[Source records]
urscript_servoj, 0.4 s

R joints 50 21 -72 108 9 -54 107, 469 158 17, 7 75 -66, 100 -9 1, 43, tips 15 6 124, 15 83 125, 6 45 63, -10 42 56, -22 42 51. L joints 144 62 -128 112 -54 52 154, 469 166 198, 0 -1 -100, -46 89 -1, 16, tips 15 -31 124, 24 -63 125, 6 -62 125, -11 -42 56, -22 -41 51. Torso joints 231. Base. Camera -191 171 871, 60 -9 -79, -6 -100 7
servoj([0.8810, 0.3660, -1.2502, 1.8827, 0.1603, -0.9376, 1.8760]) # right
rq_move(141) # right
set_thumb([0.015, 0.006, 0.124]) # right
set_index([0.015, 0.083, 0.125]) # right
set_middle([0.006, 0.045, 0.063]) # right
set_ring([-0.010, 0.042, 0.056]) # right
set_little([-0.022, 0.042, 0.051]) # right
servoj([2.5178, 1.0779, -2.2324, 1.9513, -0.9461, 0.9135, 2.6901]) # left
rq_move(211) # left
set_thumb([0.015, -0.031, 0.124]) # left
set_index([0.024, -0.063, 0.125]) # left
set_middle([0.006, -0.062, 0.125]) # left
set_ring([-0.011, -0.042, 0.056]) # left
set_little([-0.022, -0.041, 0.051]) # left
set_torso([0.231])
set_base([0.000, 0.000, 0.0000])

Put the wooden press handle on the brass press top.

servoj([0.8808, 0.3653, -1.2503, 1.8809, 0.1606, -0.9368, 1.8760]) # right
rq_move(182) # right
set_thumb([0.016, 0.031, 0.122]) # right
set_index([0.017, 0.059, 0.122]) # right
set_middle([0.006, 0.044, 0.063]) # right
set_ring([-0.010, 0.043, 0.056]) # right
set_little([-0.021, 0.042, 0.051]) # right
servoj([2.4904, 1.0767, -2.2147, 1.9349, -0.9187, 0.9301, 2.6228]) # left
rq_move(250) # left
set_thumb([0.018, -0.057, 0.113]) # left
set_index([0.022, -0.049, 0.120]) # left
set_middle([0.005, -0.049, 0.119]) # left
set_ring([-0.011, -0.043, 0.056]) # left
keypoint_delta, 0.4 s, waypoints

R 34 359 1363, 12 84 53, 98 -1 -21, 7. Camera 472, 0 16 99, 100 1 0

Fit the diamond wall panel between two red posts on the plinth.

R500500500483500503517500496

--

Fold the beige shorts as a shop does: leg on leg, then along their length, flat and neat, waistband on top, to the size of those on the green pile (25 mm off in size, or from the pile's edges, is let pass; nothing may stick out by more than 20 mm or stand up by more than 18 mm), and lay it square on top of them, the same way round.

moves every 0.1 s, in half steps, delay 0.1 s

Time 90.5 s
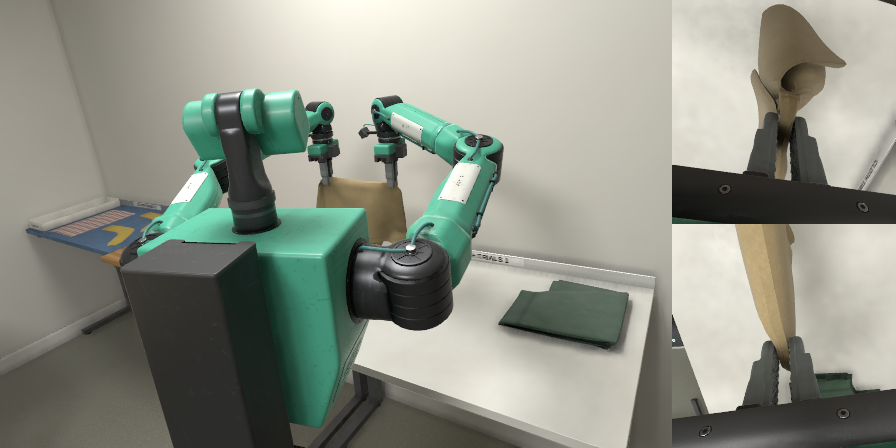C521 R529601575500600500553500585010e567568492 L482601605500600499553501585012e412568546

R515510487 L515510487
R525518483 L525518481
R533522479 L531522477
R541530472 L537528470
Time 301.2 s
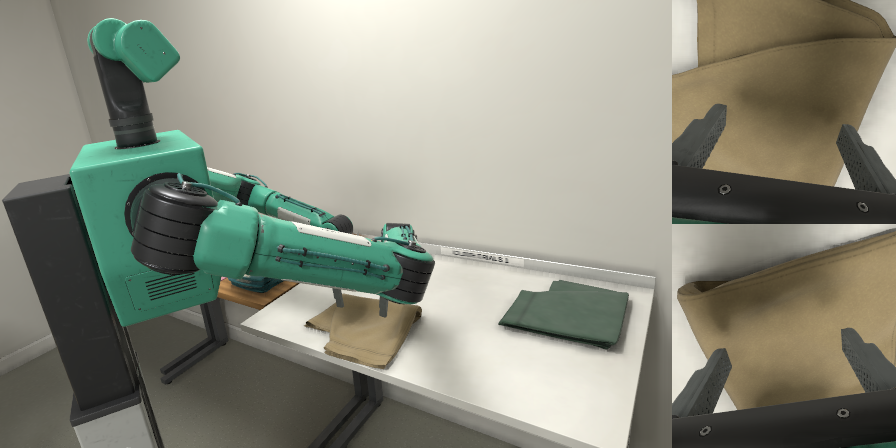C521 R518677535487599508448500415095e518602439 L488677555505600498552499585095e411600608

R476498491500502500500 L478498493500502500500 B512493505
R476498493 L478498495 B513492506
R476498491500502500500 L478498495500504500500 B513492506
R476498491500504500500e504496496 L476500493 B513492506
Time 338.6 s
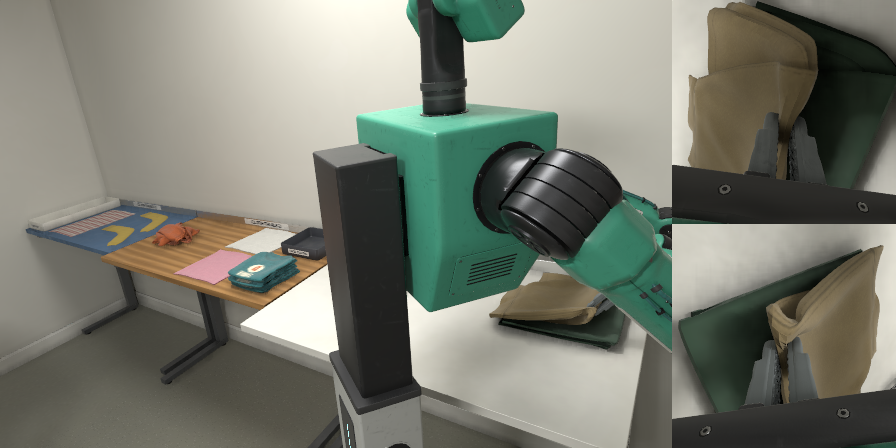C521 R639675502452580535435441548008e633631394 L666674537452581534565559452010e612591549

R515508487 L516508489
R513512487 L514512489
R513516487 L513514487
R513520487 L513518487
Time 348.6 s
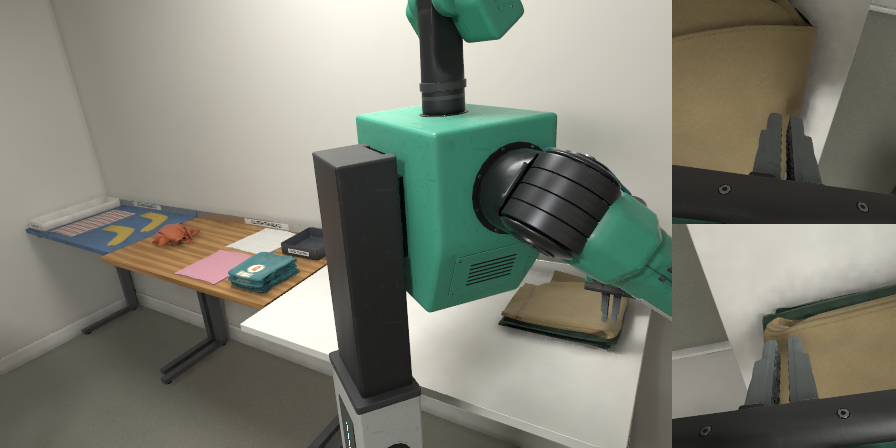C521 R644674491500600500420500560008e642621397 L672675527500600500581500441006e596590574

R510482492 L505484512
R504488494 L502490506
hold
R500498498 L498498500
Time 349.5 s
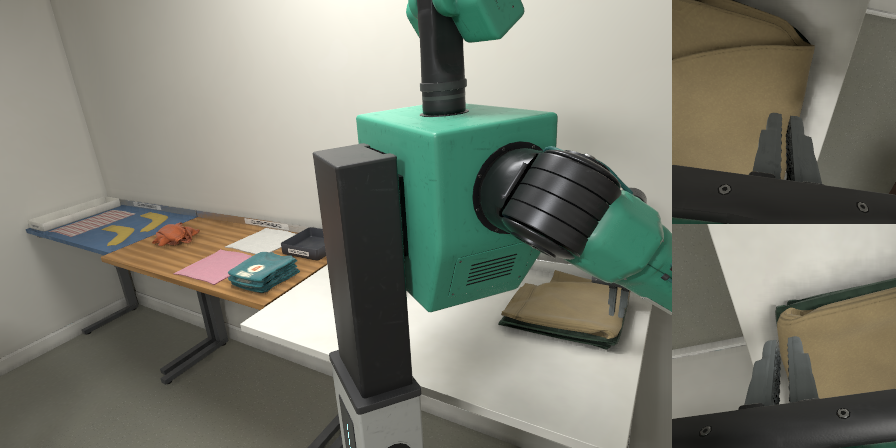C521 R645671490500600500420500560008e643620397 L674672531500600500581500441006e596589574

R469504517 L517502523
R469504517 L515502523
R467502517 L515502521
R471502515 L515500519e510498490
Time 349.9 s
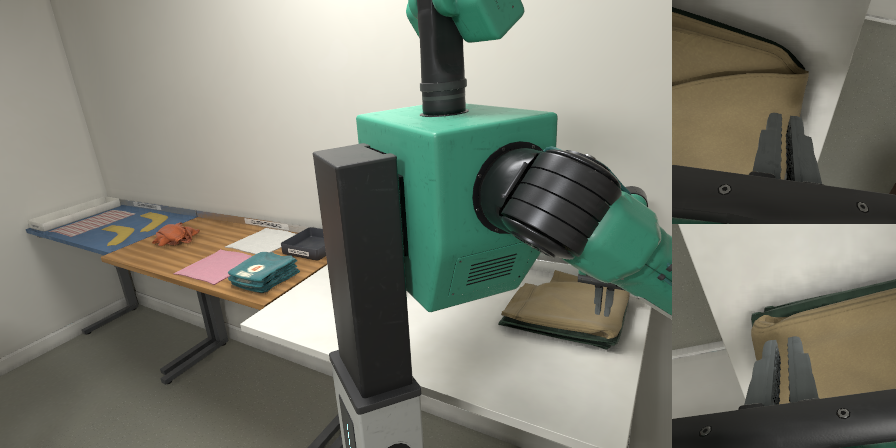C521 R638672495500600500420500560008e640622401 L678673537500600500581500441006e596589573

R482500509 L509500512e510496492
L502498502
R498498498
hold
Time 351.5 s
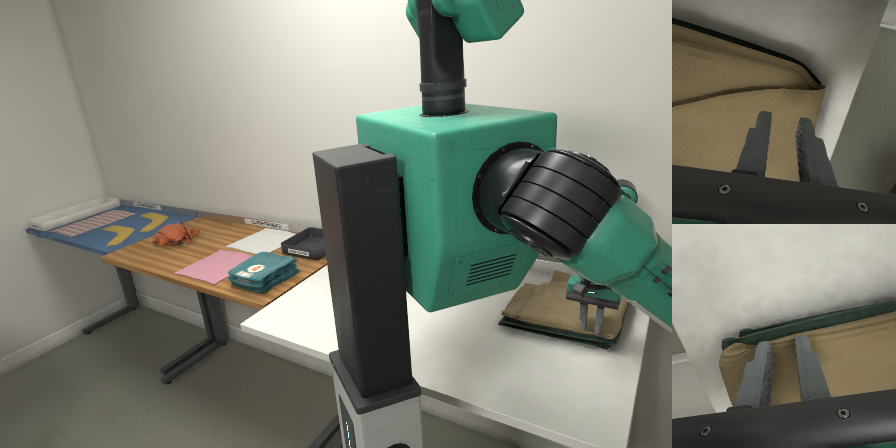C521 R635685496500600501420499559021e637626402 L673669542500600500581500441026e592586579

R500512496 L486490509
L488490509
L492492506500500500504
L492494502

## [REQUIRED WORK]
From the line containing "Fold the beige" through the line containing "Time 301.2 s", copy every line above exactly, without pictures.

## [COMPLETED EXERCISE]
Fold the beige shorts as a shop does: leg on leg, then along their length, flat and neat, waistband on top, to the size of those on the green pile (25 mm off in size, or from the pile's edges, is let pass; nothing may stick out by more than 20 mm or stand up by more than 18 mm), and lay it square on top of them, the same way round.

moves every 0.1 s, in half steps, delay 0.1 s

Time 90.5 s
C521 R529601575500600500553500585010e567568492 L482601605500600499553501585012e412568546

R515510487 L515510487
R525518483 L525518481
R533522479 L531522477
R541530472 L537528470
Time 301.2 s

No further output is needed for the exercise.